I love the short winter days and the long, nuanced nights: I love getting up in dark, and picking my way to our little sun room, to squint up at the clouds packing themselves around the moon, or at the few stray stars vanishing westward. Sun is all very well, but a little goes a long way with me.
It's partly because I love this time of year, the long dream time, that I resent the holidays so much: all that aggressive, brassy cheer, all the noise and glare, which the perpetrators themselves confess is the expression of their own fear of the quiet and the dark. I like the quiet and the dark. I don't need the sun's company first thing in the morning every day. I can find my way about the house by feel, or the odd reflection of moon or streetlight, slantwise through beveled glass. It perplexes me that the same people who love being up late at night -- when, in case you hadn't noticed, it is also cold and dark -- make such a fuss about the cold dark winter mornings. It's supposed to be cold and dark. It's January. The earth has tilted this way for a long time.

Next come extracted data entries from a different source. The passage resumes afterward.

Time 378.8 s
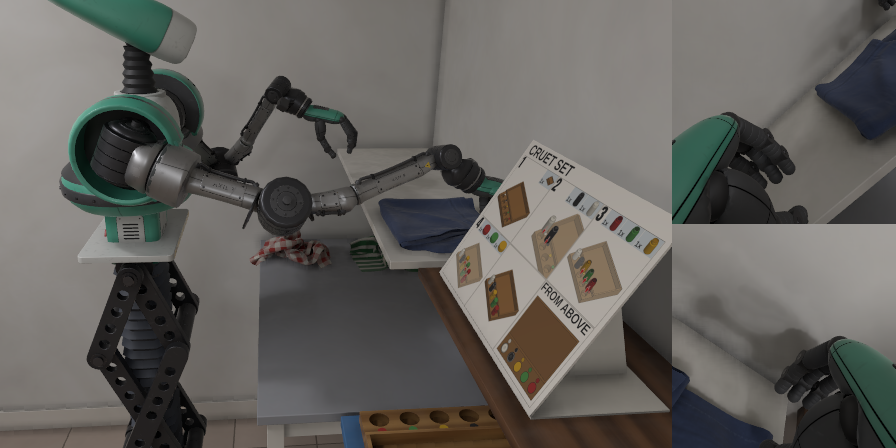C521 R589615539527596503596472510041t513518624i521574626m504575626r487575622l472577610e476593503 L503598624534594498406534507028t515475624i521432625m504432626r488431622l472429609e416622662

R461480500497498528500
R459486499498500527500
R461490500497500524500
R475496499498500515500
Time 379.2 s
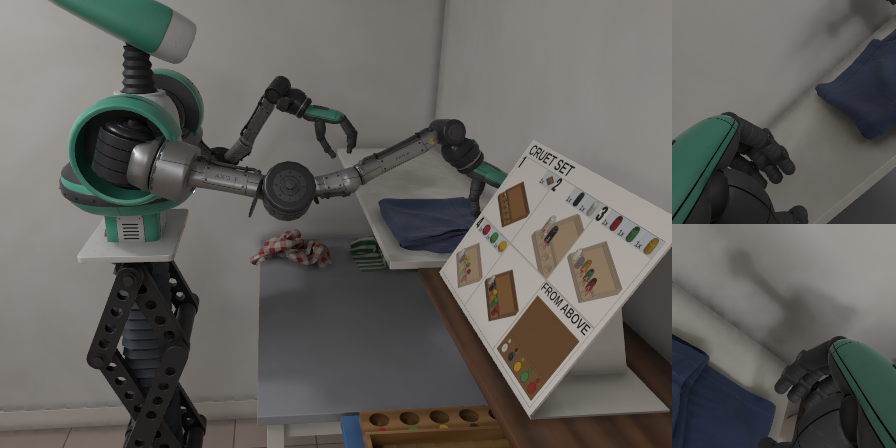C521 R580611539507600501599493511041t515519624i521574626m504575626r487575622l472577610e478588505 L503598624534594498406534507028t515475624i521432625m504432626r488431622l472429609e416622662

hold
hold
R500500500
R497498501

I love walking, morning or evening, in the dark, with the towers of cloud swaying over my head, and slowly tumbling down to the horizon line. The glimpsed stars, marking the wheeling heaven. Not the boasting sun, which blots everything else out and pretends to be walking alone. The night sky obviously wheels in concert, every star inset in some larger movement. The sun encourages us to believe in its agency, but the night sky invites us to acknowledge that it is we who are moving, we who are whirling around and around and around. Everything seems to be falling down the slippery west of heaven, until you see it, actually see that it's the horizon climbing. Once seen, never forgotten.
Or you can crouch inside your house with all the lights on, and your garish lighted Christmas tree, and pretend your little human story is the fixed center of the universe. But it's still out there, the stars and the surging horizon. It's all far older and wilder than we are.
3 comments:
As one who also rises before dawn, I could feel this, feel myself padding through the dark, quiet house.
I will not rise before dawn in winter. I will, however, rise in the murky light of some kind of sunrise, and light candles, and then feed the cat. And then boil water and make tea. And sit for a bit.
Once again you companion me, this time through the dark!
thank you for writing
I too get up in the dark, and find that the light of a candle is about as much as I can stand at that time, and is enough to help me find my way around the house without opening curtains (which would let in streetlight).